Em depoimento à PF no começo do mês, Bolsonaro admitiu ter solicitado a troca no comando da organização ao seu então ministro e disse que Moro teria condicionado a mudança à sua indicação para uma vaga no STF. O ex-ministro nega.


Já Mandetta deixou o governo após uma sucessão de disputas com o Planalto devido a postura negacionista de Bolsonaro frente à pandemia.


Como a Folha de S.Paulo mostrou, uma ala da União Brasil (resultado da fusão do PSL-DEM, que ainda precisa ser validada pela Justiça) defende que o futuro partido apoie o ex-juiz da Lava Jato na disputa pela Presidência da República em 2022.


O pré-candidato do Podemos jantou com deputados do PSL na semana passada. No DEM, a cúpula do partido não descarta um apoio ao ex-juiz, caso ele mostre viabilidade eleitoral.


Doria foi escolhido no último sábado (27) por seus correligionários para se lançar como o nome do partido à Presidência. O governador do Rio Grande do Sul, Eduardo Leite, ficou em segundo lugar.


O gaúcho também recebeu uma mensagem de Moro, que parabenizou-o pelo "bom combate" e disse ter muito respeito pelos dois tucanos.


O governador de São Paulo ganhou as prévias por 53,99% contra 44,66% de Leite. O terceiro concorrente, ex-prefeito de Manaus, Arthur Virgílio Neto, obteve 1,35%.
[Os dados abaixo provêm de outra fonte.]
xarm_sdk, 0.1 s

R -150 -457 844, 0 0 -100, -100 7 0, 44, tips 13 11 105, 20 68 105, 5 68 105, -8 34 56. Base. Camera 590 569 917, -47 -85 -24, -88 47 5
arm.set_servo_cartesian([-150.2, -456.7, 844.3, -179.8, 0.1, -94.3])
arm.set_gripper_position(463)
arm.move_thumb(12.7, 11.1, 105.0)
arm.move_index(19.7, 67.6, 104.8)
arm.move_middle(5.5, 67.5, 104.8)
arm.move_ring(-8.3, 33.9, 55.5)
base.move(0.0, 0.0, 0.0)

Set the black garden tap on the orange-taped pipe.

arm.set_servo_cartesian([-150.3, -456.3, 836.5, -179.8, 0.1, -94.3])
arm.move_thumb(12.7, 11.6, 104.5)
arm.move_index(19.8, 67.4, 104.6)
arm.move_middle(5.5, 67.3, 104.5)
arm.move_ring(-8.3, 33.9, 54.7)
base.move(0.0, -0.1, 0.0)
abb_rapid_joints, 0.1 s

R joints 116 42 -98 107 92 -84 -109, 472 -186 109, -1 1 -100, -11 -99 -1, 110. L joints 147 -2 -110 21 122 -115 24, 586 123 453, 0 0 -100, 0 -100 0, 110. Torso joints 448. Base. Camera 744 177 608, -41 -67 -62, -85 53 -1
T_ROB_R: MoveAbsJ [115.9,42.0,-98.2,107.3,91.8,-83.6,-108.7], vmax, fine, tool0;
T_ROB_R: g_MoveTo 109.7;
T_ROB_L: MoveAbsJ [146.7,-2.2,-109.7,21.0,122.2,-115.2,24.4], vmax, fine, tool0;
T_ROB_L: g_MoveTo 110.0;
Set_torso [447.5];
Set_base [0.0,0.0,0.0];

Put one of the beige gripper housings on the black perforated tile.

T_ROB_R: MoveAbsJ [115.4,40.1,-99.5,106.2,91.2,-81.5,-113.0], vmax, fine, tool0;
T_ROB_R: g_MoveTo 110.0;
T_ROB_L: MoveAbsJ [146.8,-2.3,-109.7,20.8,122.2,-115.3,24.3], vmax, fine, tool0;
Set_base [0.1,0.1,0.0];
O resultado pôs fim a uma disputa acirrada que rachou o partido, com direito a pane no aplicativo de votação e trocas de acusações.


O partido, que já esteve na Presidência da República e chegou a todos os segundos turnos nas últimas eleições, com exceção de 2018, vem enfrentando crise sem precedentes.


A legenda rachou nos últimos anos e pode passar por uma nova debandada depois de um processo de prévias considerado traumático por tucanos.


Segundo integrantes da terceira via, a primeira missão de Doria será tentar minimizar as fissuras geradas pela disputa interna e reaglutinar forças em torno de seu nome no partido.


Ainda que sejam feitos gestos de aproximação, eles também dizem acreditar que o PSDB atrasou na escolha do seu candidato e chega como coadjuvante na disputa.


As conversas devem acontecer nas próximas semanas e os tucanos participarão, desde que não tentem impor candidatura, dizem interlocutores dos demais candidatos. Em especial, por causa do tamanho eleitoral que o PSDB passou a ter.


Na polarizada disputa de 2018, o então governador de São Paulo, Geraldo Alckmin, obteve apenas 4,72% dos votos, a despeito de sua experiência na política e da robusta coligação com oito partidos.


Mesmo com a entrada do PSDB na disputa, dirigentes partidários do centrão veem como improvável que uma candidatura de centro decole.


A aposta dessas legendas é que a eleição será definida entre Bolsonaro e Lula, mesmo que os candidatos da terceira via consigam, de alguma forma, se unir em torno de um nome.